De Santa Cruz a Jujuy, la justicia parece ser cuestión de valijas. Milagro Sala, detenida desde el 16 de enero por encabezar una protesta contra el gobierno provincial, podría ver cómo se empeora su situación legal por el hallazgo de 30 bolsos en su casa, que tendrían “olor a dinero,” según dijo el fiscal de Estado Mariano Miranda horas después de los procedimientos.

Mientras la atención de los medios de comunicación está centrada en los allanamientos que condujo durante los últimos días el fiscal federal Guillermo Marijuán en Santa Cruz en propiedades de Lázaro Báez, en Jujuy, la justicia también sigue una estrategia similar con la líder de la Túpac Amaru, aunque sin cámaras.

Rompiendo las rejas, la policía se abrió paso en la casa de Sala el viernes 29 de abril, mientras la Ciudad de Buenos Aires asistía a la movilización de trabajadores agrupados en las centrales sindicales CGT y en la CTA, una comunión que parecía imposible durante el gobierno kirchnerista.

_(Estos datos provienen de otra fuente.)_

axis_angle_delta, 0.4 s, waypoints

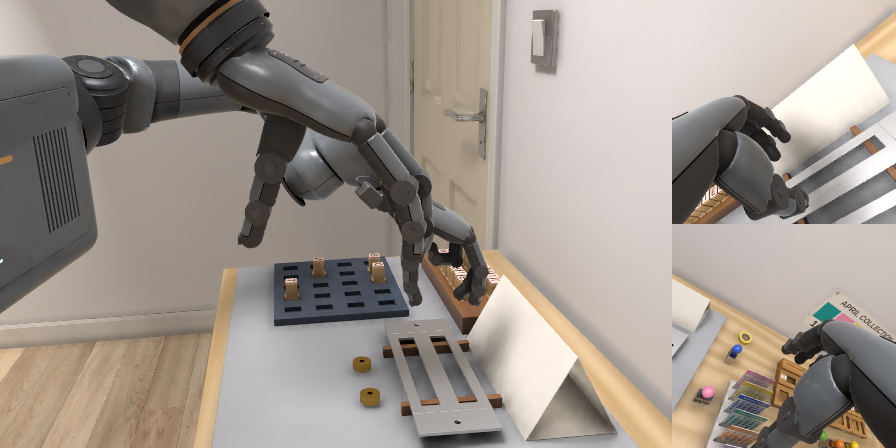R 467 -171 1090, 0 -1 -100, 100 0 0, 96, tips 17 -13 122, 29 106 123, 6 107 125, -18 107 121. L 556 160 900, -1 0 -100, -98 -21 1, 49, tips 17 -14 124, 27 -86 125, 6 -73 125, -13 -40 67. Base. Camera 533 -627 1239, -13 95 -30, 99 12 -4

Los abogados de Sala recibieron la notificación de los operativos que se sucedieron después de que la legisladora provincial Mabel Balconte dijera que su otrora jefa política llevaba bolsos con dinero desde Jujuy hasta la residencia de Olivos para ser entregados a Máximo Kirchner, actual diputado del Frente para la Victoria (FpV).

Balconte hizo esas declaraciones durante su indagatoria en la causa en la que la tiene imputada, al igual que a Sala, por supuestamente desviar fondos para la construcción de viviendas. Esa denuncia fue motorizada por el titular del Instituto de Vivienda y Urbanismo de Jujuy (IVUJ) Walter Morales, hermano del gobernador.

“Dictador”, gritaba Balconte frente a las cámaras el 16 de enero tras la detención de Sala por encabezar un acampe en Jujuy. Se refería a Gerardo Morales. Sin embargo, algo se modificó desde entonces hasta su aparición en La Cornisa, el programa de Luis Majul. “La justicia cambió”, explicó ella el pasado 24 de abril.

La justicia según Morales

Los días de Miranda como fiscal de Estado fueron ajetreados en estos últimos cinco meses. Nadie podría decir que tuvo minutos libres para dedicarse a las redes sociales. En Twitter, tuvo una treintena de intervenciones desde que creó la cuenta. Sin embargo, casi la mitad de ellos tuvieron un denominador común: Milagro Sala.

La campaña de Morales, que consiguió el apoyo tanto de Sergio Massa como de Mauricio Macri para disputar la gobernación, también tuvo a la líder de la Túpac Amaru como su principal blanco. Según consignaron el Centro de Estudios Legales y Sociales (CELS), Amnistía Internacional y Andhes en una presentación hecha ante las Naciones Unidas, las denuncias de Morales indicando que Sala había edificado un Estado paralelo en Jujuy datan, al menos, de 2012.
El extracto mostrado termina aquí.